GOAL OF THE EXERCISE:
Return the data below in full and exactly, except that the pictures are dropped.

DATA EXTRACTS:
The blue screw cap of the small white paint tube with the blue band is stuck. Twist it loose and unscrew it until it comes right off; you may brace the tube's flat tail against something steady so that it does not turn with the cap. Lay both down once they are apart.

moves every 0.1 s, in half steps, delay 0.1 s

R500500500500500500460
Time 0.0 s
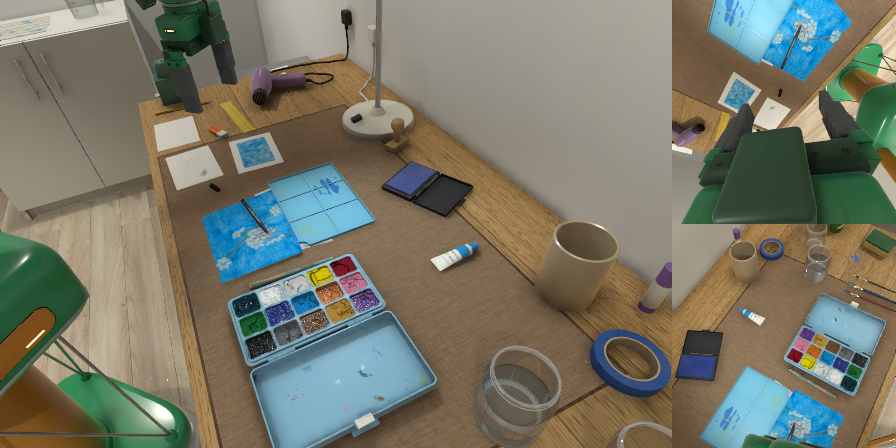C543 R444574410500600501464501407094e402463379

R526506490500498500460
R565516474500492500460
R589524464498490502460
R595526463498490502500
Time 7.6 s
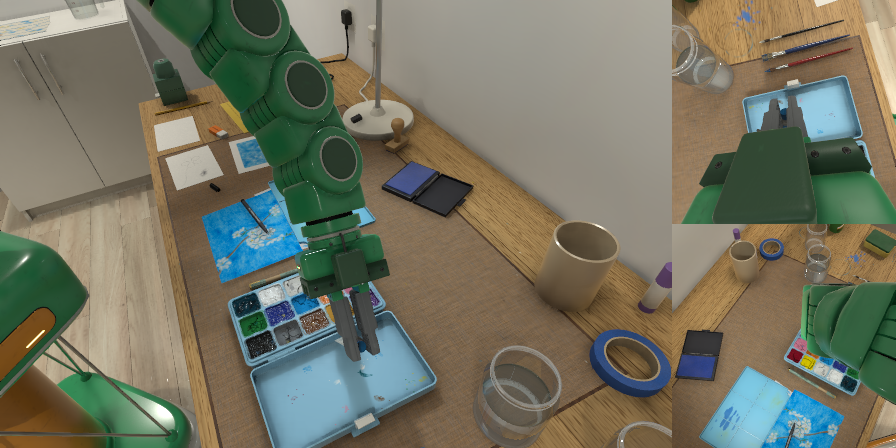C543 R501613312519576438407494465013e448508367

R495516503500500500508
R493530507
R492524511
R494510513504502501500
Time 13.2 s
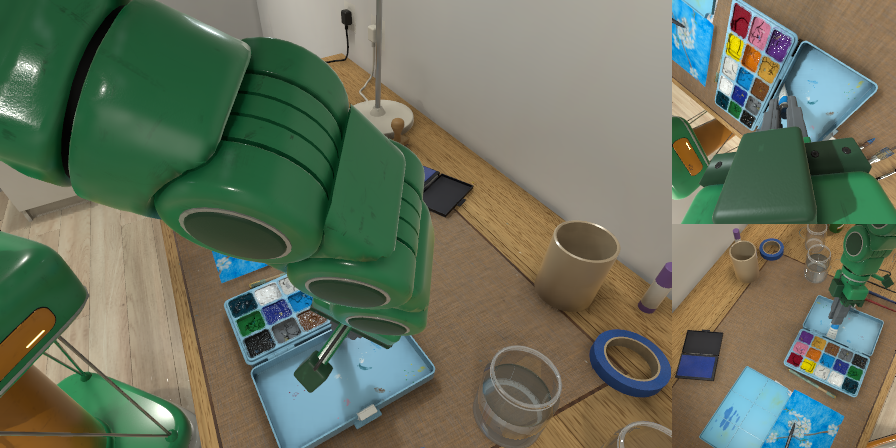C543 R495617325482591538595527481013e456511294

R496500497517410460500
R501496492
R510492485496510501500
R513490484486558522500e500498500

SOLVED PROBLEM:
The blue screw cap of the small white paint tube with the blue band is stuck. Twist it loose and unscrew it until it comes right off; you may brace the tube's flat tail against something steady so that it does not turn with the cap. Lay both down once they are apart.

moves every 0.1 s, in half steps, delay 0.1 s

R500500500500500500460
Time 0.0 s
C543 R444574410500600501464501407094e402463379

R526506490500498500460
R565516474500492500460
R589524464498490502460
R595526463498490502500
Time 7.6 s
C543 R501613312519576438407494465013e448508367

R495516503500500500508
R493530507
R492524511
R494510513504502501500
Time 13.2 s
C543 R495617325482591538595527481013e456511294

R496500497517410460500
R501496492
R510492485496510501500
R513490484486558522500e500498500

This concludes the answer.